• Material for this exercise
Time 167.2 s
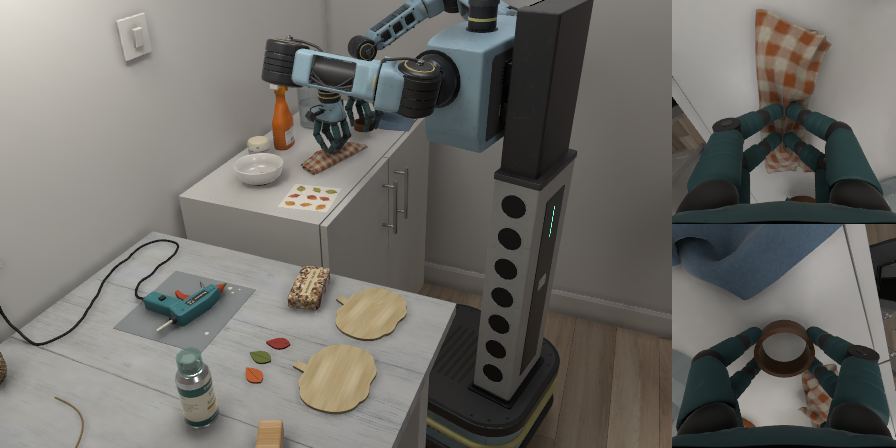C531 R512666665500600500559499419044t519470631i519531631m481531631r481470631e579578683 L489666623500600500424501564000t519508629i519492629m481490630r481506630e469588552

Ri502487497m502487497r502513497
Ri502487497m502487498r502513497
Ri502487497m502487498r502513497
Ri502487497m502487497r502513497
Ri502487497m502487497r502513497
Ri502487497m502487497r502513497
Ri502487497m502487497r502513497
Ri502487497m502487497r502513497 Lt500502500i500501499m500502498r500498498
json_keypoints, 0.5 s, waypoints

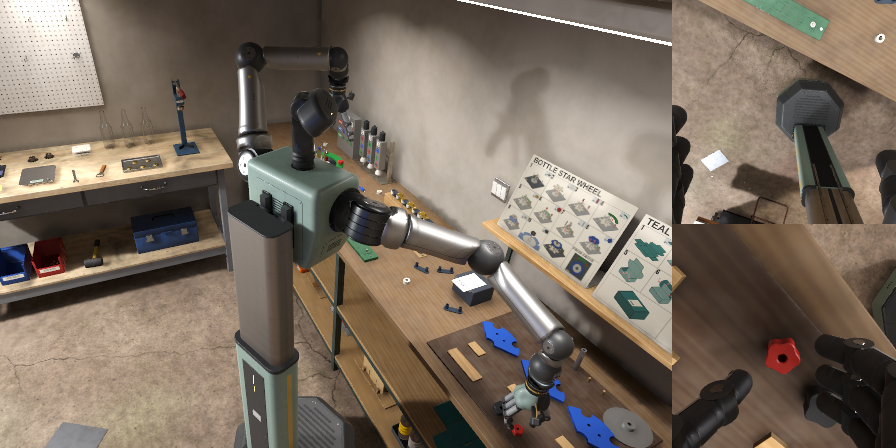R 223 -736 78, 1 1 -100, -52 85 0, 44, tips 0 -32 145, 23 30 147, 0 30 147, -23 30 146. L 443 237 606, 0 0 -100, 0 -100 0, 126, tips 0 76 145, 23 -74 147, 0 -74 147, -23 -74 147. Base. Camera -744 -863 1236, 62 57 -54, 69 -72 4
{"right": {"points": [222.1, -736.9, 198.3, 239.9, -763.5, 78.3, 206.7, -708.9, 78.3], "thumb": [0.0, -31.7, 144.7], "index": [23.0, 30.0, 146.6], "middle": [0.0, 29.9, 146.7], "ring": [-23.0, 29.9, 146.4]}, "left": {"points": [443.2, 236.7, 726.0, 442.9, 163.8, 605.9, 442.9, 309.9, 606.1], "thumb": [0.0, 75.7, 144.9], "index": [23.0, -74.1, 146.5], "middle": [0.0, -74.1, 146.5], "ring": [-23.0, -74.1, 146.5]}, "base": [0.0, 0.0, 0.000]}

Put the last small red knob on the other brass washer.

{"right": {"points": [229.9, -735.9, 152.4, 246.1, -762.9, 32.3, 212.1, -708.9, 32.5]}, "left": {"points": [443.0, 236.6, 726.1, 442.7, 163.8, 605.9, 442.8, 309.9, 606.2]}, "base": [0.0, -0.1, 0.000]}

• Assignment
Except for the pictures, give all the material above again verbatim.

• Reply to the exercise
Time 167.2 s
C531 R512666665500600500559499419044t519470631i519531631m481531631r481470631e579578683 L489666623500600500424501564000t519508629i519492629m481490630r481506630e469588552

Ri502487497m502487497r502513497
Ri502487497m502487498r502513497
Ri502487497m502487498r502513497
Ri502487497m502487497r502513497
Ri502487497m502487497r502513497
Ri502487497m502487497r502513497
Ri502487497m502487497r502513497
Ri502487497m502487497r502513497 Lt500502500i500501499m500502498r500498498
json_keypoints, 0.5 s, waypoints

R 223 -736 78, 1 1 -100, -52 85 0, 44, tips 0 -32 145, 23 30 147, 0 30 147, -23 30 146. L 443 237 606, 0 0 -100, 0 -100 0, 126, tips 0 76 145, 23 -74 147, 0 -74 147, -23 -74 147. Base. Camera -744 -863 1236, 62 57 -54, 69 -72 4
{"right": {"points": [222.1, -736.9, 198.3, 239.9, -763.5, 78.3, 206.7, -708.9, 78.3], "thumb": [0.0, -31.7, 144.7], "index": [23.0, 30.0, 146.6], "middle": [0.0, 29.9, 146.7], "ring": [-23.0, 29.9, 146.4]}, "left": {"points": [443.2, 236.7, 726.0, 442.9, 163.8, 605.9, 442.9, 309.9, 606.1], "thumb": [0.0, 75.7, 144.9], "index": [23.0, -74.1, 146.5], "middle": [0.0, -74.1, 146.5], "ring": [-23.0, -74.1, 146.5]}, "base": [0.0, 0.0, 0.000]}

Put the last small red knob on the other brass washer.

{"right": {"points": [229.9, -735.9, 152.4, 246.1, -762.9, 32.3, 212.1, -708.9, 32.5]}, "left": {"points": [443.0, 236.6, 726.1, 442.7, 163.8, 605.9, 442.8, 309.9, 606.2]}, "base": [0.0, -0.1, 0.000]}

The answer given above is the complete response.